Back when I was still a waiter - especially when I worked in the pancake house - customers would sometimes ask, "What is your real job?" Bearing in mind, ya gotta be nice to them if you wanna be tipped, I would never tell them what I thought about their question. It is ironic that, these many years later, the only job I've ever had that felt "real" was being a waiter. It was serendipitous, then, when I found out, after being asked to serve as a deacon at my church, that deacon actually means "waiter." It's from the Greek word, Diakonos. So, here I am, a waiter again!

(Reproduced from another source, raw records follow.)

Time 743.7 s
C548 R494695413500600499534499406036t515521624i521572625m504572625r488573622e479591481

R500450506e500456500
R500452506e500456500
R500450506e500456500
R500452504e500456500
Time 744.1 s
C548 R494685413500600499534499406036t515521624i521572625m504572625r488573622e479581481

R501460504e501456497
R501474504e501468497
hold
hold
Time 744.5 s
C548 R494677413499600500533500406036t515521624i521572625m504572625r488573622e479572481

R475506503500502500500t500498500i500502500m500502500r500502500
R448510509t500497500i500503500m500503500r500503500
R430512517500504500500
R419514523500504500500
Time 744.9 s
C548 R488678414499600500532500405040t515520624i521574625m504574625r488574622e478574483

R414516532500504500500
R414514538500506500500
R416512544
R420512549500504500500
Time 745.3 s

I think I'll use this blog as a place to share recipes, stuff about plants, and maybe the occasional memory if one happens to shake loose. Friends could share their ideas about gardening, or food ideas in the comments and maybe it will be more interactive that way, and less of a monologue.

Basically, that's a long-winded way of saying I can't remember much anymore about my years as a waiter.


I hope you like what I come up with.

-Guy

Monday, April 23, 2012

Bar Experience

I was tending bar when Susan was hired to be our new Supervisor. Mini-skirt, 4-inch high heels, push-up bra and press-on nails (she lost one in someone's salad once. Yuck.) Mark, the lecherous putz of a Food and Beverage Director, said she had "a lot of experience working in bars" but we all wondered on which side. Apart from flirting with the cooks and just about anything in pants, Susan liked to decorate the Happy Hour buffet table. All well and good, but she didn't ever seem to take into account just how that table was going to be used, so plates could wind up just about anyplace and items that should have been placed in near proximity could be at opposite ends of the table. Susan's deal was "making it look pretty."

One particularly memorable "pretty" buffet was for a Mexican themed variety of hors-d'ouevres. Lots and lots of crepe paper strewn all around the legs of the chafing dishes - plenty of streamers and confetti and paper mache shared the table with candles and several large cans of Sterno. In a word: Kindling. As soon as someone walked in the front door, the wind blew the streamers into the open flame, setting off a kind of fuse that soon had the entire ten foot table erupting in flames. I managed to put out the fire with a couple of nearby pitchers of water and a wad of table cloths, while Susan said  things like, "Hurry!" or "Oh, gawsh!"

From time to time, she'd come behind the bar to "help." This usually meant, I helped her get her high heels unstuck from the floor mats while she helped herself to my tips. She didn't know how to make a drink, and she couldn't use the register, so mostly she just talked to the customers, ate the cherries out of my garnish trays and got in my way. Inevitably, she mistook the relieved look on my face when she finished "helping" for gratitude, and always promised to show up again when she was needed. (I should be so lucky.)